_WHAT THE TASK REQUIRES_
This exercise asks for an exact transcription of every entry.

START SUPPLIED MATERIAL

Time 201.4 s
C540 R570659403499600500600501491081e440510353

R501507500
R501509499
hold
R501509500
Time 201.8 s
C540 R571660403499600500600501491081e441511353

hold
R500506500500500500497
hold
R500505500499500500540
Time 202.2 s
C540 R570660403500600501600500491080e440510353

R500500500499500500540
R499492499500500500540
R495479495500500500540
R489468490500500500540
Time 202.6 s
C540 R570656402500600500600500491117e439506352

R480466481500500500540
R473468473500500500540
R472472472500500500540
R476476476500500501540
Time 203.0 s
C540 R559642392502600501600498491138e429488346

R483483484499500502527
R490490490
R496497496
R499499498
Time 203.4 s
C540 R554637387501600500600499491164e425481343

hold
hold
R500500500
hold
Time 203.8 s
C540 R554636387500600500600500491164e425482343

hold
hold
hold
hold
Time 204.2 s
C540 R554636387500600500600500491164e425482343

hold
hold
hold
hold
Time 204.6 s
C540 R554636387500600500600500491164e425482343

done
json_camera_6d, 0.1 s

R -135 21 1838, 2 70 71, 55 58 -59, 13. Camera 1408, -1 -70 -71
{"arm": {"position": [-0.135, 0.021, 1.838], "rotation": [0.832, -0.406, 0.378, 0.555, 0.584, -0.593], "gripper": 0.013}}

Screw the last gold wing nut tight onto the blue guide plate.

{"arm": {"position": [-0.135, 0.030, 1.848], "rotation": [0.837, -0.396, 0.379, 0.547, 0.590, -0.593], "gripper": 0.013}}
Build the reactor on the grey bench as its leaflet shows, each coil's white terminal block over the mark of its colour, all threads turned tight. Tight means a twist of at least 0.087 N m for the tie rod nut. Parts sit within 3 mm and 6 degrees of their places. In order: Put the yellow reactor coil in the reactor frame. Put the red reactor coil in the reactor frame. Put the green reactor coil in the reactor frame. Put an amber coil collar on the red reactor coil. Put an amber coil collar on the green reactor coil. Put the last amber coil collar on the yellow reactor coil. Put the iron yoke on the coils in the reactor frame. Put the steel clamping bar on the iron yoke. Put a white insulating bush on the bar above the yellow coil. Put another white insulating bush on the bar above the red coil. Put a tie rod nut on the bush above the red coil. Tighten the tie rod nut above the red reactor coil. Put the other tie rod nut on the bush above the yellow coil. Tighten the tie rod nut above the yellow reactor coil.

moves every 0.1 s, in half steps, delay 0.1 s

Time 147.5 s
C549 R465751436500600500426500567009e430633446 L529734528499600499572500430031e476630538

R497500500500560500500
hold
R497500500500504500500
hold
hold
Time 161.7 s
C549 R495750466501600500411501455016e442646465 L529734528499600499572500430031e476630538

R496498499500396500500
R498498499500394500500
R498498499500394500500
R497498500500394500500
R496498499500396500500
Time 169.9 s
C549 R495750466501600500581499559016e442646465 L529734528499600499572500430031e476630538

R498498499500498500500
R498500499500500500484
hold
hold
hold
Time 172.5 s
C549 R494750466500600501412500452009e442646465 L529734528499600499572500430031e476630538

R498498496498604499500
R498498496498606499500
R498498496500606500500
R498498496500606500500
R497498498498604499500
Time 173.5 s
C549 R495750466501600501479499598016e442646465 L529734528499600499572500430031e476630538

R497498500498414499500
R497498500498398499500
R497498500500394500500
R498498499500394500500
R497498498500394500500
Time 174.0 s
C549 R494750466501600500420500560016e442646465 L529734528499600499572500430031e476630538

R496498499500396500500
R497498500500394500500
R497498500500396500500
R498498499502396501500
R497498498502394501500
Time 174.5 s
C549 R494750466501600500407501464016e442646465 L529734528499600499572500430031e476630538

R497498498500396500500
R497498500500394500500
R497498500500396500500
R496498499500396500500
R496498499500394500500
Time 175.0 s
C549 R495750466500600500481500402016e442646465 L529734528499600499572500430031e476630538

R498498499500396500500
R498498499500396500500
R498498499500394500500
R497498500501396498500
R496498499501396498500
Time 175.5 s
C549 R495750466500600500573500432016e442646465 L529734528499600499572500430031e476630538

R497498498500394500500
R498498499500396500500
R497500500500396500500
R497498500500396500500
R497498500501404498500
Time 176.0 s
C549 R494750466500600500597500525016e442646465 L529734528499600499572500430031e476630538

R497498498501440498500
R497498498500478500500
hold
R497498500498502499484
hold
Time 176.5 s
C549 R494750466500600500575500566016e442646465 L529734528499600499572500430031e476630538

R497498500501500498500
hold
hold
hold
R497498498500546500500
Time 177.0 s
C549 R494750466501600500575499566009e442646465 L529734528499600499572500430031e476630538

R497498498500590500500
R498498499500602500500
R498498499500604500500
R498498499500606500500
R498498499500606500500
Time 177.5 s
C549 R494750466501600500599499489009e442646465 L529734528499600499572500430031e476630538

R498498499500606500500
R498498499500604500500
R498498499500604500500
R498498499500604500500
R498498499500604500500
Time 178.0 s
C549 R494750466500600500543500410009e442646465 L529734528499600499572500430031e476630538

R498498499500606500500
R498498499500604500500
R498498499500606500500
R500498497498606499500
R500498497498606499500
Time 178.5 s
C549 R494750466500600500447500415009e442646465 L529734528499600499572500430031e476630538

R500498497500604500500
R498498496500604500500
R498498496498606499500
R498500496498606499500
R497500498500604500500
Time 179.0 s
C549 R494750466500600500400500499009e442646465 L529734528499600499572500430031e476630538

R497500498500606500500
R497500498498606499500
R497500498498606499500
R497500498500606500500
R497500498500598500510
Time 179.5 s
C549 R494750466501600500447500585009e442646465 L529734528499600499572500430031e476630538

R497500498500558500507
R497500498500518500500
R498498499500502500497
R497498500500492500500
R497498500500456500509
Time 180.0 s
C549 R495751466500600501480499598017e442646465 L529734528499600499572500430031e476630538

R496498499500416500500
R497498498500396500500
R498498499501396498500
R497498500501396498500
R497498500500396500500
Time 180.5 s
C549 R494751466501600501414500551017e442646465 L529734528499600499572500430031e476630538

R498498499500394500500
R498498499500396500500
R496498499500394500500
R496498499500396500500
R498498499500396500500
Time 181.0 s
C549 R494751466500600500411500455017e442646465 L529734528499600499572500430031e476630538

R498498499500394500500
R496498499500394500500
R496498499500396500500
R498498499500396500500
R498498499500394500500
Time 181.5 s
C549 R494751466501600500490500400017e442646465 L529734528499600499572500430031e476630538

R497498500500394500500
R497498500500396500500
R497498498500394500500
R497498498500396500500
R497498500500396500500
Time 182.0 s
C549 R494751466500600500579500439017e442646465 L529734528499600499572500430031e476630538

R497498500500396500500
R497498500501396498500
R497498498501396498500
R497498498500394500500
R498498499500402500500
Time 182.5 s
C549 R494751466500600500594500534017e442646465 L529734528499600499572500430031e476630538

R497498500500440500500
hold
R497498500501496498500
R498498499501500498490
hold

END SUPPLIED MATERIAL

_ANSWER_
Time 201.4 s
C540 R570659403499600500600501491081e440510353

R501507500
R501509499
hold
R501509500
Time 201.8 s
C540 R571660403499600500600501491081e441511353

hold
R500506500500500500497
hold
R500505500499500500540
Time 202.2 s
C540 R570660403500600501600500491080e440510353

R500500500499500500540
R499492499500500500540
R495479495500500500540
R489468490500500500540
Time 202.6 s
C540 R570656402500600500600500491117e439506352

R480466481500500500540
R473468473500500500540
R472472472500500500540
R476476476500500501540
Time 203.0 s
C540 R559642392502600501600498491138e429488346

R483483484499500502527
R490490490
R496497496
R499499498
Time 203.4 s
C540 R554637387501600500600499491164e425481343

hold
hold
R500500500
hold
Time 203.8 s
C540 R554636387500600500600500491164e425482343

hold
hold
hold
hold
Time 204.2 s
C540 R554636387500600500600500491164e425482343

hold
hold
hold
hold
Time 204.6 s
C540 R554636387500600500600500491164e425482343

done
json_camera_6d, 0.1 s

R -135 21 1838, 2 70 71, 55 58 -59, 13. Camera 1408, -1 -70 -71
{"arm": {"position": [-0.135, 0.021, 1.838], "rotation": [0.832, -0.406, 0.378, 0.555, 0.584, -0.593], "gripper": 0.013}}

Screw the last gold wing nut tight onto the blue guide plate.

{"arm": {"position": [-0.135, 0.030, 1.848], "rotation": [0.837, -0.396, 0.379, 0.547, 0.590, -0.593], "gripper": 0.013}}
Build the reactor on the grey bench as its leaflet shows, each coil's white terminal block over the mark of its colour, all threads turned tight. Tight means a twist of at least 0.087 N m for the tie rod nut. Parts sit within 3 mm and 6 degrees of their places. In order: Put the yellow reactor coil in the reactor frame. Put the red reactor coil in the reactor frame. Put the green reactor coil in the reactor frame. Put an amber coil collar on the red reactor coil. Put an amber coil collar on the green reactor coil. Put the last amber coil collar on the yellow reactor coil. Put the iron yoke on the coils in the reactor frame. Put the steel clamping bar on the iron yoke. Put a white insulating bush on the bar above the yellow coil. Put another white insulating bush on the bar above the red coil. Put a tie rod nut on the bush above the red coil. Tighten the tie rod nut above the red reactor coil. Put the other tie rod nut on the bush above the yellow coil. Tighten the tie rod nut above the yellow reactor coil.

moves every 0.1 s, in half steps, delay 0.1 s

Time 147.5 s
C549 R465751436500600500426500567009e430633446 L529734528499600499572500430031e476630538

R497500500500560500500
hold
R497500500500504500500
hold
hold
Time 161.7 s
C549 R495750466501600500411501455016e442646465 L529734528499600499572500430031e476630538

R496498499500396500500
R498498499500394500500
R498498499500394500500
R497498500500394500500
R496498499500396500500
Time 169.9 s
C549 R495750466501600500581499559016e442646465 L529734528499600499572500430031e476630538

R498498499500498500500
R498500499500500500484
hold
hold
hold
Time 172.5 s
C549 R494750466500600501412500452009e442646465 L529734528499600499572500430031e476630538

R498498496498604499500
R498498496498606499500
R498498496500606500500
R498498496500606500500
R497498498498604499500
Time 173.5 s
C549 R495750466501600501479499598016e442646465 L529734528499600499572500430031e476630538

R497498500498414499500
R497498500498398499500
R497498500500394500500
R498498499500394500500
R497498498500394500500
Time 174.0 s
C549 R494750466501600500420500560016e442646465 L529734528499600499572500430031e476630538

R496498499500396500500
R497498500500394500500
R497498500500396500500
R498498499502396501500
R497498498502394501500
Time 174.5 s
C549 R494750466501600500407501464016e442646465 L529734528499600499572500430031e476630538

R497498498500396500500
R497498500500394500500
R497498500500396500500
R496498499500396500500
R496498499500394500500
Time 175.0 s
C549 R495750466500600500481500402016e442646465 L529734528499600499572500430031e476630538

R498498499500396500500
R498498499500396500500
R498498499500394500500
R497498500501396498500
R496498499501396498500
Time 175.5 s
C549 R495750466500600500573500432016e442646465 L529734528499600499572500430031e476630538

R497498498500394500500
R498498499500396500500
R497500500500396500500
R497498500500396500500
R497498500501404498500
Time 176.0 s
C549 R494750466500600500597500525016e442646465 L529734528499600499572500430031e476630538

R497498498501440498500
R497498498500478500500
hold
R497498500498502499484
hold
Time 176.5 s
C549 R494750466500600500575500566016e442646465 L529734528499600499572500430031e476630538

R497498500501500498500
hold
hold
hold
R497498498500546500500
Time 177.0 s
C549 R494750466501600500575499566009e442646465 L529734528499600499572500430031e476630538

R497498498500590500500
R498498499500602500500
R498498499500604500500
R498498499500606500500
R498498499500606500500
Time 177.5 s
C549 R494750466501600500599499489009e442646465 L529734528499600499572500430031e476630538

R498498499500606500500
R498498499500604500500
R498498499500604500500
R498498499500604500500
R498498499500604500500
Time 178.0 s
C549 R494750466500600500543500410009e442646465 L529734528499600499572500430031e476630538

R498498499500606500500
R498498499500604500500
R498498499500606500500
R500498497498606499500
R500498497498606499500
Time 178.5 s
C549 R494750466500600500447500415009e442646465 L529734528499600499572500430031e476630538

R500498497500604500500
R498498496500604500500
R498498496498606499500
R498500496498606499500
R497500498500604500500
Time 179.0 s
C549 R494750466500600500400500499009e442646465 L529734528499600499572500430031e476630538

R497500498500606500500
R497500498498606499500
R497500498498606499500
R497500498500606500500
R497500498500598500510
Time 179.5 s
C549 R494750466501600500447500585009e442646465 L529734528499600499572500430031e476630538

R497500498500558500507
R497500498500518500500
R498498499500502500497
R497498500500492500500
R497498500500456500509
Time 180.0 s
C549 R495751466500600501480499598017e442646465 L529734528499600499572500430031e476630538

R496498499500416500500
R497498498500396500500
R498498499501396498500
R497498500501396498500
R497498500500396500500
Time 180.5 s
C549 R494751466501600501414500551017e442646465 L529734528499600499572500430031e476630538

R498498499500394500500
R498498499500396500500
R496498499500394500500
R496498499500396500500
R498498499500396500500
Time 181.0 s
C549 R494751466500600500411500455017e442646465 L529734528499600499572500430031e476630538

R498498499500394500500
R496498499500394500500
R496498499500396500500
R498498499500396500500
R498498499500394500500
Time 181.5 s
C549 R494751466501600500490500400017e442646465 L529734528499600499572500430031e476630538

R497498500500394500500
R497498500500396500500
R497498498500394500500
R497498498500396500500
R497498500500396500500
Time 182.0 s
C549 R494751466500600500579500439017e442646465 L529734528499600499572500430031e476630538

R497498500500396500500
R497498500501396498500
R497498498501396498500
R497498498500394500500
R498498499500402500500
Time 182.5 s
C549 R494751466500600500594500534017e442646465 L529734528499600499572500430031e476630538

R497498500500440500500
hold
R497498500501496498500
R498498499501500498490
hold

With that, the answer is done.